Embracing uncertainty

9 March 2024

Elise Droste (Alfred Wegener Institute)

A ship is its own little cosmos. It is isolated, has its own routine, and resources are limited. Then we put a bunch of enthusiastic scientists on board with an ambitious mission, and send them to Antarctica, one of the most remote and extreme places on Earth. What could possibly go wrong?

PICCOLO has scientific objectives to fulfil, and each scientist will have additional smaller ones. Opportunities to steam to the Southern Ocean and to do research around Antarctica don’t come around every day. It could be a once in a lifetime experience. We leave families behind for months to sample seawater. We put our lives back home on hold to be here. Driven by curiosity and wonder for the natural world, we choose to be on this ship and are grateful for it, but of course, there is a pressure to come back with lots of data. Good data.

It rapidly becomes clear that our circle of influence ... is very small in this place. It is dwarfed by the waves, the weather, the ice

Elise Droste (Alfred Wegener Institute)

We’ve brought with us hopes and expectations for what we want to achieve. Sharing these with each other fuels the excitement and increases the ambition. However, from the moment the ship left port in Punta Arenas, all the promises we made in proposals and plans were placed into Poseidon’s hands. It rapidly becomes clear that our circle of influence, the things we have direct control over, is very small in this place. It is dwarfed by the waves, the weather, the ice, but also limited by (un)available resources on board, and people’s energy to keep going despite constant change.

What was true an hour ago, might not be true now. The plan we made only works if the sea ice cover doesn’t change too much, but the winds and currents don’t care. The plan was to go south and then north, but a storm forces us to first go north and then south. And even when everything is going swimmingly, that’s when your analysis instrument in the lab decides to misbehave and screams for hours of troubleshooting. Say goodbye to that one hour of social time you were looking forward to.

A lone penguin stands before the ocean at the edge of an ice floe.

There is some irony in struggling with uncertainty as a scientist, seeing as science revolves around uncertainty and the unknown. We speak its language, understand its implications, and accept its presence, but when it comes to our own lives, how well do we really deal with it?

People on board are in constant adaptation mode.

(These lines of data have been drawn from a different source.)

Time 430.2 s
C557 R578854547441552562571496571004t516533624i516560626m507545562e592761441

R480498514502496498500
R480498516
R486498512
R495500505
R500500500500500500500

Elise Droste (Alfred Wegener Institute)

It’s human nature to avoid change and uncertainty. It can be stressful and unwanted. When we find ourselves on a (very sophisticated) floating piece of steel in the middle of the ocean and plans tend to change from hour to hour, we want to find a way to navigate that constant change. People on board are in constant adaptation mode. It’s a given, flexibility is key, and we soon find that creativity becomes an extremely helpful – or even necessary – skill to have.

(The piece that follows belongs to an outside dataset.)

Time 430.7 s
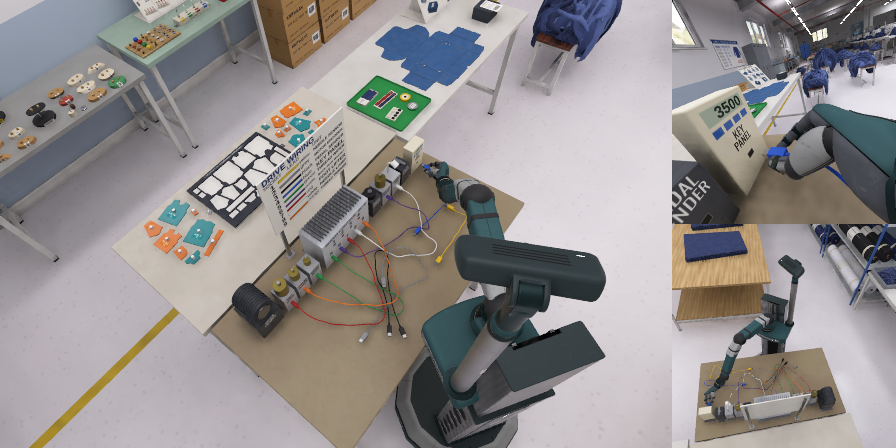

When change is sudden and threatens work into which we’ve already invested many hours of our time, it can be painful and difficult to accept. However, the more extreme the situation, the more we are forced to see it from a larger perspective. A medivac caused us to literally instantly drop our preparations to jump onto an ice floe found half an hour previously, and strap all equipment down to steam to the other side of the Antarctic Peninsula. Within minutes, emotions leapt from almost child-like excitement with the prospect of stepping onto the Antarctic ice, accompanied by some pressure to get all the preparations done in time and the anticipation of something new and epic, into a void where there was only concern for the patient and uncertainty as to what was going to happen next.

A frozen valley between two snow-covered mountains.

In this case, the highest priority was crystal clear and easy to accept. In other, perhaps less dramatic scenarios, priorities can be more challenging to identify, and different perspectives are harder to see. But without fail, the people on board manage to do so anyway. They see change as opportunity. With it comes the attitude to make the best of the given situation. We can’t change the circumstances, but what can we do with the little things that we do have control over?

I identify this resilient attitude with life and science on board, because this is where I’ve been hyper-aware of it being put into action. Certain challenges feel intensified on a ship. We don’t have the usual people in our lives around us who we can turn and rant to about our struggles, we can’t extract ourselves from our surroundings to get away from it all, and we certainly cannot let off steam in the pub.

But the more I think about it, the more I wonder whether these challenges are any different from the ones back on land. Do we find it easier to deal with the ones on board only because we feel like we don’t have a choice? Maybe none of it is easy at all, but we are just willing to embrace uncertainty more in some situations than in others. It is then a nice reminder that if we can embrace the uncertainties when in unpredictable seas and ice, perhaps we can embrace the uncertainties of our lives on land a bit tighter, too.